Shortcut #1: Start at the Foundation
In the world of documents, the foundation is called a template. Creating a reusable template for your class handouts will take a serious investment of time and effort, but once complete you will reap the reward many times over. The template will help you not only with layout, but as a means for organizing your thoughts and presentation of the information. Regardless of which software you use to develop your handouts, there is most likely a template feature. This allows you to populate the document with all of the repeating, standard, branding information. Items to include are:
- Cover page layouts, including copyright information and branding
- Contact information for follow-up and/or social media
- Broad organizational headers
- General formatting standards including font style, sizing, paragraph layouts and page numbering
- Reminders of things to remember to include (easily deleted if not required or no longer needed)
The more you can put in the template, the less time you will have to spend in the future, reinventing the wheel.

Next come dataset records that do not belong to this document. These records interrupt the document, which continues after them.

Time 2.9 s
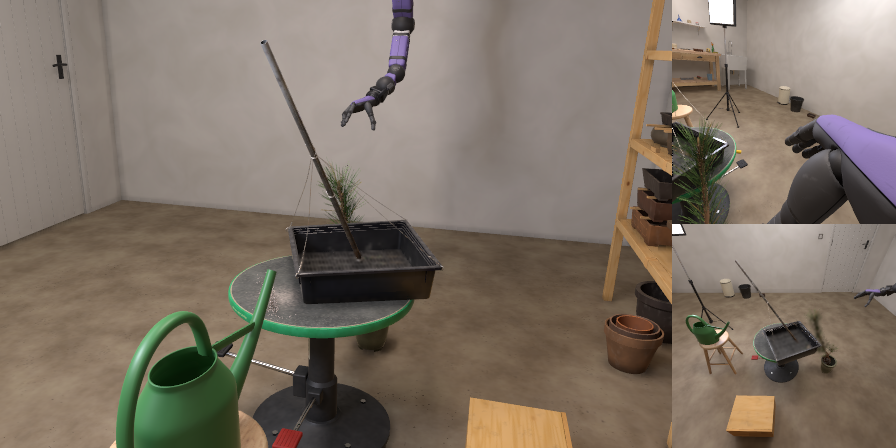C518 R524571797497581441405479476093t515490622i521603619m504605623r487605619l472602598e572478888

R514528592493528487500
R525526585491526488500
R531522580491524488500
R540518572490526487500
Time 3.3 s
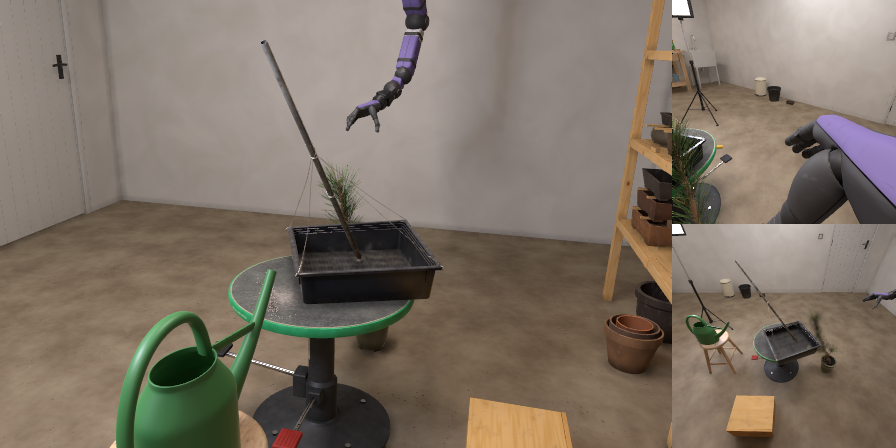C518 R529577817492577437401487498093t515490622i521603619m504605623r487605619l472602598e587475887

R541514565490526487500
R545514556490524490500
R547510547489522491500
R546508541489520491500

It will also be an element in establishing your brand: handouts with a consistent appearance send a consistent message.
Shortcut #2: Steal from Yourself
As trainers, instructors and presenters, we generally focus on one area of expertise. However, each specific class often focuses on a more narrow element. In some cases these details maybe shared between topics. Whenever possible, copy information from one handout directly into a second handout and then edit the information if absolutely necessary. If the information has been proven to work well as a means of communication before, it will probably work well again.

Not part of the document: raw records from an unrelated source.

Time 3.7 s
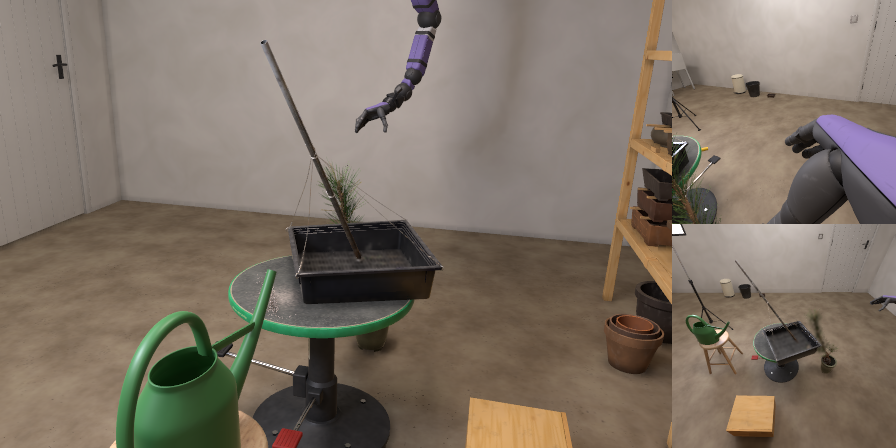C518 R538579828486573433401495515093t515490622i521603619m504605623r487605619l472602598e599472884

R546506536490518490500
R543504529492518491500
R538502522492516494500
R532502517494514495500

Also, as you develop your handouts, begin with the idea of reuse already in mind. Are any elements essential to the foundation of your overall topic? If so, present them in such a manner that it will be easy to reuse the material with little or no modifications. Over time, you can create a significant library, speeding up the process of creating excellent handouts by leaps and bounds.
Shortcut #3: Work Like a Writer
As much I do not consider myself a writer (speaking is much more in my strike zone), a lot of writing is required for my job as a teacher, trainer and presenter. As I have studied more about how writers work, the one universal concept is that of the first draft. The concept of the first draft is simple: just get the information, thoughts, and ideas into print and don’t worry about the overall quality.
This is also true when developing a handout. Focus more on getting the important concepts and ideas down before worrying about order, layout or presentation. Once the bulk of the information has been written, then go back (preferably after some time away) and reorder, refine and polish. Although taking two or three passes seems like it would add time to the total process, my experience is that it actually shortens it. By eliminating the worry of polish and perfection, the information flows much more quickly and in the end, getting to a quality product happens more quickly as well.
What is your favorite shortcut for creating excellent handouts?